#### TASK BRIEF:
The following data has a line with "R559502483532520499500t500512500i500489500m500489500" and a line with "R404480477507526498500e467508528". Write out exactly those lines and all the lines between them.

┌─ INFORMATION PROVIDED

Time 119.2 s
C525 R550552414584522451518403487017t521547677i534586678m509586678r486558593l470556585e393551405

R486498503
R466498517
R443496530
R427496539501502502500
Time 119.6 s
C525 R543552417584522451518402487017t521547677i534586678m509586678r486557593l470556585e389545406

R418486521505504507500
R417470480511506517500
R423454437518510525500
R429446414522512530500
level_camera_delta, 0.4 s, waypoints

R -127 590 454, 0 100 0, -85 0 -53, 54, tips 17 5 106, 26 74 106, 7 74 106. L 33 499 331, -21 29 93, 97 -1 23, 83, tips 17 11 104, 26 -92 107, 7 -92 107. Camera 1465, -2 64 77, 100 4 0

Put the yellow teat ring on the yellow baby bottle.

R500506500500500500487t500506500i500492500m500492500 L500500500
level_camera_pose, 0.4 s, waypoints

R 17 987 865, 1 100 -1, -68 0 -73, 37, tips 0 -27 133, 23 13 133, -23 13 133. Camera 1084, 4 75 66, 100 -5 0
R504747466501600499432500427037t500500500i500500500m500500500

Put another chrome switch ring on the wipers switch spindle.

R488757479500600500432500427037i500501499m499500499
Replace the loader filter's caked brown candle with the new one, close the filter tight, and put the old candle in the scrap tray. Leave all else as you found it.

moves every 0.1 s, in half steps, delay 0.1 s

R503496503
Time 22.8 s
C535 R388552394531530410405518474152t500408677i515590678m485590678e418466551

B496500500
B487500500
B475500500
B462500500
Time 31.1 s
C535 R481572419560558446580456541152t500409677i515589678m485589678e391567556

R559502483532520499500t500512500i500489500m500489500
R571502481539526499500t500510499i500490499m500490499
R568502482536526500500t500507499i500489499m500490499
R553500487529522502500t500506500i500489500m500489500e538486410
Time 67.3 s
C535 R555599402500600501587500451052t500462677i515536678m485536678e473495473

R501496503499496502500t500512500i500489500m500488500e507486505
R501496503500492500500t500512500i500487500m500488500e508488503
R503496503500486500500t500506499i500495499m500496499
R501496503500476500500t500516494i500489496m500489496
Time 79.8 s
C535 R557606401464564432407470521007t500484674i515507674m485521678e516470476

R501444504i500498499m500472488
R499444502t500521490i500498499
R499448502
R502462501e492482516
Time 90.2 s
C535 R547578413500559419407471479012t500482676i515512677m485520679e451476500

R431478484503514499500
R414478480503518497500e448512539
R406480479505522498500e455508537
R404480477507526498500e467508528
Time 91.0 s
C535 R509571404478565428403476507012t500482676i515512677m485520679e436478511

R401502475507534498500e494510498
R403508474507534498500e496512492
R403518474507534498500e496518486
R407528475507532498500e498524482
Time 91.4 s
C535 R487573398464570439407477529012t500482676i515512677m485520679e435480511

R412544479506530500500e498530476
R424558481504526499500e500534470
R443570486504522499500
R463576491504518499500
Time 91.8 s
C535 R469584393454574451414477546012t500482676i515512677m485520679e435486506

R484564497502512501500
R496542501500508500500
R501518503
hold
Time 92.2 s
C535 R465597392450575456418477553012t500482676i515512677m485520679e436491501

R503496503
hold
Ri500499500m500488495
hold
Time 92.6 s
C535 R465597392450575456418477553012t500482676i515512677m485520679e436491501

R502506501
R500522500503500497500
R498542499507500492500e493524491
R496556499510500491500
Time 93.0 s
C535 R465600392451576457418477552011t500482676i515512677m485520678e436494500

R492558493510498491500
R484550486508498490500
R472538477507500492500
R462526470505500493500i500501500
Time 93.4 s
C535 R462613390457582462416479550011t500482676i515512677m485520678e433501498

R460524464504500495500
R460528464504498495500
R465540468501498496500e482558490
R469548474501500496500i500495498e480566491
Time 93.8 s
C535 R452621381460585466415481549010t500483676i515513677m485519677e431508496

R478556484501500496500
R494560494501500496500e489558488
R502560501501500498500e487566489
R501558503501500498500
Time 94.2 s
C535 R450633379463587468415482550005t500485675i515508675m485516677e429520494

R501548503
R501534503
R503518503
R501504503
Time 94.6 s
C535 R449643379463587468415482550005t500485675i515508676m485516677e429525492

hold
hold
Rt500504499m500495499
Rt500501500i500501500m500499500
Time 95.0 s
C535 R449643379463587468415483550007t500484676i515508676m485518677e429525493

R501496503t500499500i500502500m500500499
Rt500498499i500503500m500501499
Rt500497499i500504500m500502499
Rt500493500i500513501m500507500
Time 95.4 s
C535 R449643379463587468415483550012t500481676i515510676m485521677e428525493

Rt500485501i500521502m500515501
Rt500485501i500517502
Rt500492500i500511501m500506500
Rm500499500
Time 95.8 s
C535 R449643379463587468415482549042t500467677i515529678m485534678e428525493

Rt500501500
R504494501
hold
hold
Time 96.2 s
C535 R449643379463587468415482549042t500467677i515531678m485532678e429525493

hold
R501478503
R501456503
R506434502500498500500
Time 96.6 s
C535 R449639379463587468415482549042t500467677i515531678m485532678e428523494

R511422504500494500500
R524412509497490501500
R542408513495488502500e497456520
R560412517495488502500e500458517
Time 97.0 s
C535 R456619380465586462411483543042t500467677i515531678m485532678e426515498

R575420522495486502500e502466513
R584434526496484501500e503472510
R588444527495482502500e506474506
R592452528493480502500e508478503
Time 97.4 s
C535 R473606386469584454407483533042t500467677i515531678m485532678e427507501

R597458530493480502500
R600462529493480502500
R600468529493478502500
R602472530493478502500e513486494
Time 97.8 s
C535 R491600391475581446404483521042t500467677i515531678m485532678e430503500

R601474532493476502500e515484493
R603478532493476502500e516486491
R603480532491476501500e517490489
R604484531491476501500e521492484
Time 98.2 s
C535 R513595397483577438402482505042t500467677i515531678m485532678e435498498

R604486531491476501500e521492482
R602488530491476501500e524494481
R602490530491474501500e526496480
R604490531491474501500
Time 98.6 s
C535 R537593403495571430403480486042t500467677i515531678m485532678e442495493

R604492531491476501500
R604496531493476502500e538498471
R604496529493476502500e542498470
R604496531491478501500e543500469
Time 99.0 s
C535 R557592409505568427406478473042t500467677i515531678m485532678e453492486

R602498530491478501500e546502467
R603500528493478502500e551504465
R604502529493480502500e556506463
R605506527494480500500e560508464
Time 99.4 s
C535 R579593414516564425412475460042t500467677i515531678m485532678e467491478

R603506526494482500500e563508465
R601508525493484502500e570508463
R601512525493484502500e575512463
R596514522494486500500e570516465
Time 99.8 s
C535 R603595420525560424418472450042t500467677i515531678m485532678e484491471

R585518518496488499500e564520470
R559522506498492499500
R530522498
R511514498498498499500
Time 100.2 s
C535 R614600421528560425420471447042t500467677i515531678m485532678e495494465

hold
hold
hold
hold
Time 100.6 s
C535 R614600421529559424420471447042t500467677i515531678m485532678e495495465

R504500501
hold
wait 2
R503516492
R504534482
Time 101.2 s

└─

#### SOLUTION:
R559502483532520499500t500512500i500489500m500489500
R571502481539526499500t500510499i500490499m500490499
R568502482536526500500t500507499i500489499m500490499
R553500487529522502500t500506500i500489500m500489500e538486410
Time 67.3 s
C535 R555599402500600501587500451052t500462677i515536678m485536678e473495473

R501496503499496502500t500512500i500489500m500488500e507486505
R501496503500492500500t500512500i500487500m500488500e508488503
R503496503500486500500t500506499i500495499m500496499
R501496503500476500500t500516494i500489496m500489496
Time 79.8 s
C535 R557606401464564432407470521007t500484674i515507674m485521678e516470476

R501444504i500498499m500472488
R499444502t500521490i500498499
R499448502
R502462501e492482516
Time 90.2 s
C535 R547578413500559419407471479012t500482676i515512677m485520679e451476500

R431478484503514499500
R414478480503518497500e448512539
R406480479505522498500e455508537
R404480477507526498500e467508528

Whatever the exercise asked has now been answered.